Upon receipt of a blood sample forwarded to the Division for analysis pursuant to § 18.2-268.6, the Division shall have it examined for its alcohol or drug or both alcohol and drug content and the Director shall execute a certificate of analysis indicating the name of the accused person whose blood was taken; the date, time and by whom the blood sample was received and examined; a statement that the seal on the vial had not been broken or otherwise tampered with; a statement that the container and vial were provided by the Division and that the vial was one to which the completed withdrawal certificate was attached; and a statement of the sample's alcohol or drug or both alcohol and drug content. The Director shall remove the withdrawal certificate from the vial, attach it to the certificate of analysis and state in the certificate of analysis that it was so removed and attached. The certificate of analysis with the withdrawal certificate shall be returned to the clerk of the court in which the charge will be heard. The vial and blood sample shall be destroyed after completion of the analysis. A similar certificate of analysis, with the withdrawal certificate from the independent laboratory which analyzes the second blood sample on behalf of the accused, shall be returned to the clerk of the court in which the charge will be heard. The blood sample shall be destroyed after completion of the analysis by the independent laboratory.

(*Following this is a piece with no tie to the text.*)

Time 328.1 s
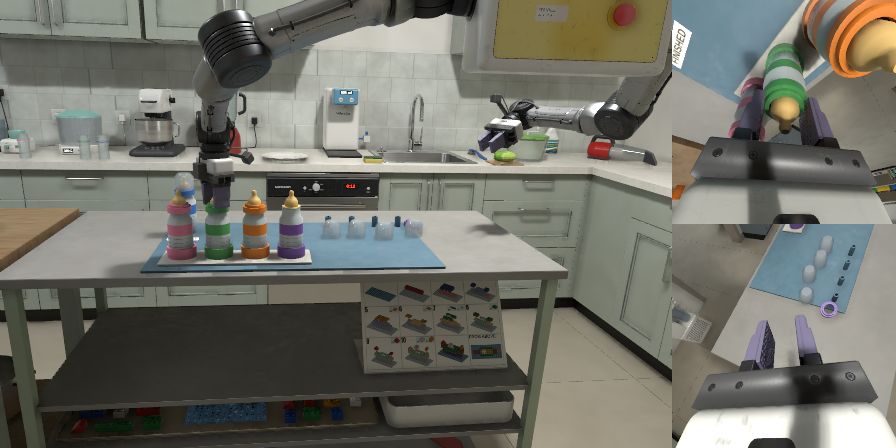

When a blood sample taken in accordance with the provisions of §§ 18.2-268.2 through 18.2-268.6 is forwarded for analysis to the Division, a report of the test results shall be filed in that office. Upon proper identification of the certificate of withdrawal, the certificate of analysis, with the withdrawal certificate attached, shall, when attested by the Director, be admissible in any court, in any criminal or civil proceeding, as evidence of the facts therein stated and of the results of such analysis. However, the results of an analysis of a sample taken pursuant to § 18.2-268.2 shall not be used to establish probable cause to arrest the person whose blood was taken, for any offense. On motion of the accused, the certificate prepared for the second sample shall be admissible in evidence when attested by the pathologist or by the supervisor of the approved laboratory.

Upon request of the person whose blood was analyzed, the test results shall be made available to him, except that the results of an analysis of a sample taken pursuant to § 18.2-268.2 shall not be made available to anyone until the Division receives written notice that the person whose blood was taken has been arrested for a violation of § 18.2-268.

The Director may delegate or assign these duties to an employee of the Division of Forensic Science.